Zhong Shi's uncle is Zhang Wei's father, named Zhang Yuanchao, a middle-aged man in his forties. He was born with thick eyebrows and big eyes, with a high nose bridge and slightly thick lips. He was wearing a loose suit, which looked very ill-fitting. When Zhong Shi saw his outfit, he wanted to laugh a little, but when he thought that this upright man was his elder, he suppressed his desire to laugh. After all, he and Zhong Shi lived in two worlds.
In the world Zhong Shi lives in, people with a little bit of status have their own private tailors. Most of the clothes they wear are tailor-made, and there are no nameplates. , clothing material, fit level, etc. can be distinguished.
Large financial institutions, such as Goodman Investment Bank, Stanley & Co., etc., pay special attention to the taste of employees' clothes. There was a joke that once a newcomer came to work wearing a suit with a big G letter. It is the symbol of the luxury brand Gucci, but was ridiculed by colleagues as "gap" because of this vulgar taste. In the end, the rookie had to resign and leave soon after.
Zhong Shi doesn't pay much attention to what he wears on weekdays, but since he went to the Mid-Levels Club last time, he has reserved dozens of coats, shirts and other necessary clothes in his wardrobe. This time my aunt came to visit on his own, and out of etiquette, he also had to dress solemnly.
"You are the Zhong Shi that Xiaowei often mentions, right? You really are a good-looking talent." Facing the junior, Zhang Yuanchao stood up and shook hands with Zhong Shi in a rare way.
Shortly after Zhong Shi left Nandu, Zhang Yuanchao was transferred to the newly established Jiangdong City as mayor, at the level of the main hall. Although he left the position of deputy mayor of Nandu City at the deputy department level, Jiangdong City is a newly established prefecture-level city and is in a state of ruins, so the development tasks falling on his shoulders are very heavy.
Before he came, he had heard Zhang Wei talk more than once about how rich the Zhong family was and how luxurious their residence was. Knowing a son is like a father, whenever Zhang Wei mentions it, he always smiles faintly and doesn't quite believe it. Now when he actually came to Zhong's mansion, he realized that what his son said was true, which surprised him.
Not to mention the spacious living area, the luxurious decoration inside the house, the shiny floor under his feet, and the soft and comfortable sofa under his body, they are much better than the city government office where he usually works, let alone a few people who are lower than him. The head waited for the servant who was dispatched with his hands down.
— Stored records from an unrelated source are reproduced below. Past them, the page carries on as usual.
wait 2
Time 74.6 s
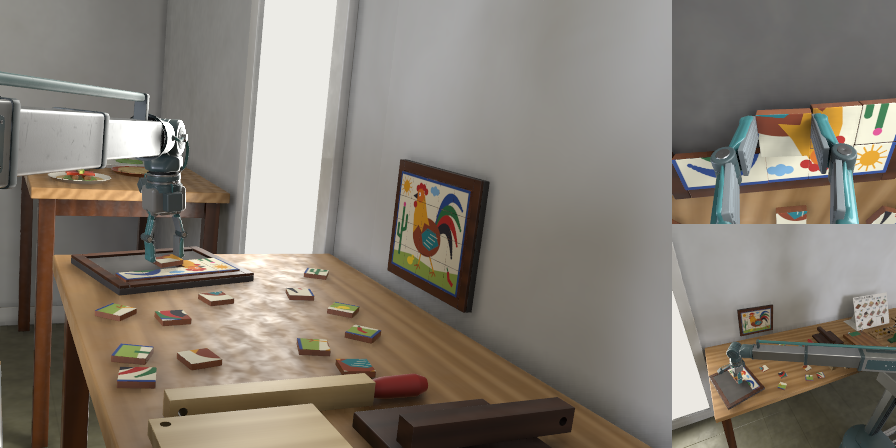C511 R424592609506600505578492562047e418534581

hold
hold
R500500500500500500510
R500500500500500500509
And all of this was said to be written by the young man in front of him, which surprised him greatly. But he is a member of the officialdom after all, the astonishment on his face flashed and then he acted as if nothing had happened.
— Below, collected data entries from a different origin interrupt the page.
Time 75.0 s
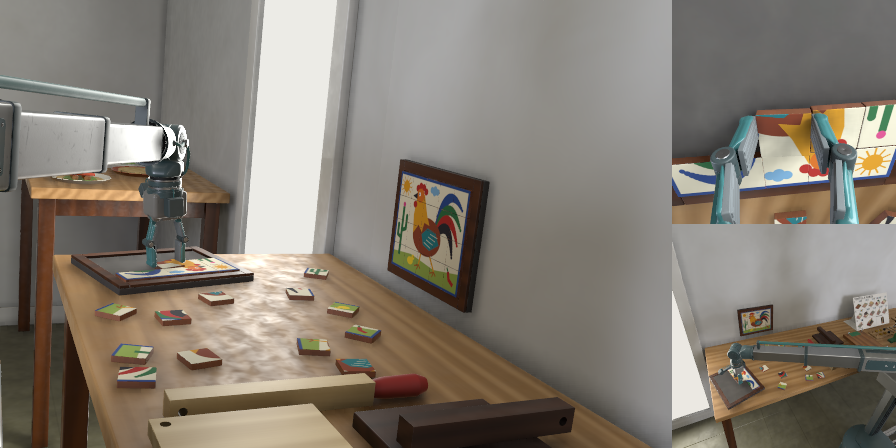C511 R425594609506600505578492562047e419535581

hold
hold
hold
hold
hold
In the center of the living room, sat the smiling Mr. Zhong Fangzhuo. At this time, he was staring at Zhang Yuanchao cheerfully, seeing this local official in charge of a party's power with horror.
PS: Steve Cohen, the founder of the SAC hedge fund who was fined $1.8 billion last year, made a personal profit of nearly $5 billion this year due to his bet on the timing of the Fed’s exit from QE. king. SAC's annual rate of return is 40%, but unfortunately all external funds will be returned. ——Thank you for the monthly ticket support from book friend Mouse Fei! Thank you for making me think, the reward of Demon Dragon and Warrior Ghost!